Tuesday, 29 June 2010

Tara Tompkins

To understand me you must first understand a girl called Tara Tompkins, a girl whom I only met on occasions and they weren’t frequent let me tell you that.

Tara Tompkins was the girl who changed my life, she was different to anyone I had ever met before then and quite honestly scared me as much as she intrigued me. She sat next to me in French and spoke to no one, people made fun of her plainly because they didn’t understand her. I was mostly drawn to her by my curiosity, the things she wore, the little she spoke and those strangely beautiful crisscross patterns she wore etched onto her arms. They stood out beyond any other feature, like flesh coloured bracelets binding her to something unknown.

My life officially changed forever the day she decided to talk to me, that was all it took and from the first hello she would tell me about her single parent mum to her girlfriend’s life and how she wanted to move in with her but wasn’t sure whether she was ready. Other times it would be photo of her boyfriend, who she had moved in with after a major fight with her mother.

One day I remember hearing from a few bullies in my French class that she had ‘turned’ and had been found slitting her wrists in the toilets, I didn’t speak to her again after that. I didn’t fully understand what they meant by wrist slitting when the girls talked and gossiped about her afterwards, I did not realize that they were referring to the method in which the wondrous patterns on her arms had appeared. And then she disappeared.

I never told anyone that I missed her, the way she wore dog collars around her wrist amongst numerous other plastic neon bands and strings, a personal collection of memories. I missed the way the dark make up rimming her eyes was always quite badly smudged, her grungy heavy shoes, her chipped dark usually black nail varnish and the different t-shirts she wore under her uniform. But mostly I simply missed her presence, one that was so plainly different and unique, one that screamed ‘I don’t want to change so FUCK OFF’ and I missed how I was not the only strange kid in the room. Maybe my reasons were purely selfish, but she made me want to be me, no one else just me.

I remember the first pattern that I made on my arm, I had been in fight with my father before walking into an exam, and never had I felt like such a failure before. Which exam it was I do not recall but I sat and felt nothing, too used to the taunting and belittling feelings my dad brought to my chest, that I had become numb and senseless. I wanted to feel like I had never wanted to feel before, like my whole being craved any emotion that it could grab a hold of.

To this day I will never understand what took over me but I raised the metal end of my pencil, which had once held an eraser and had now been chewed and sharpened, up to my left wrist and dragged it slowly, bluntly but deeply across. The skin it split and at first the blood didn’t come but that was ok because the stinging sensation had almost eased the numbness up enough to feel pain.

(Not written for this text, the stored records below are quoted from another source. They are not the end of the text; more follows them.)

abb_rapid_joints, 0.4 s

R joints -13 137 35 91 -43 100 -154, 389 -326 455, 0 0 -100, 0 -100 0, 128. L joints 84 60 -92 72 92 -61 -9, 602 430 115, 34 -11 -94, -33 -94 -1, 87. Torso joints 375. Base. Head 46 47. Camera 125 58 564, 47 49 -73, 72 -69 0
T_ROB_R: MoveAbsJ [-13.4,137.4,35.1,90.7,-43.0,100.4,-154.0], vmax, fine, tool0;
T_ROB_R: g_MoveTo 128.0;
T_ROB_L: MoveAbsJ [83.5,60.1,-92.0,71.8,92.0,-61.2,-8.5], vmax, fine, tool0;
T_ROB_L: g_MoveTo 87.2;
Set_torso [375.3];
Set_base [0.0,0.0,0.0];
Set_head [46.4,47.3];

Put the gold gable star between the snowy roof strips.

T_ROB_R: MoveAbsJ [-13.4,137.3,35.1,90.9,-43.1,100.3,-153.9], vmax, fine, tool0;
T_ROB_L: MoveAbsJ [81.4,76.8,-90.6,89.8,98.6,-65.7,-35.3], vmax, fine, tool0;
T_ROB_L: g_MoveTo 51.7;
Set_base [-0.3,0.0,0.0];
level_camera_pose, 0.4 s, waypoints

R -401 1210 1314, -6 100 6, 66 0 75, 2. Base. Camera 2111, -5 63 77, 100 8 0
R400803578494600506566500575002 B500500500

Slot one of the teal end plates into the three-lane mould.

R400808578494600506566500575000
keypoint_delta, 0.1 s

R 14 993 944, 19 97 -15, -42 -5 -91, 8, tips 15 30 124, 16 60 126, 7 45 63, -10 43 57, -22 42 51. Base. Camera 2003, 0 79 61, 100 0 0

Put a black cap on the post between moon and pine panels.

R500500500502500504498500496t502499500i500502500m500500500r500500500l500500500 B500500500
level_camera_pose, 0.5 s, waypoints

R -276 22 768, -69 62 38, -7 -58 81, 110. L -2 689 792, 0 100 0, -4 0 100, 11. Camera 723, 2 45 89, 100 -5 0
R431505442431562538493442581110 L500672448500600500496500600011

I was 14 when I first became a cutter, it wasn’t because of Tara but I suddenly felt her pain, I understood her and who she was. She was lost, and so was I. The difference was that I wasn’t brave enough to embrace this, I hid my scars and wounds from every preying eye in the world, and she flaunted hers like jewels or clothes. She knew she was lost and never once denied it, but instead of pretending to be happy she openly expressed her hatred and unhappiness. What I will never know or understand is why me?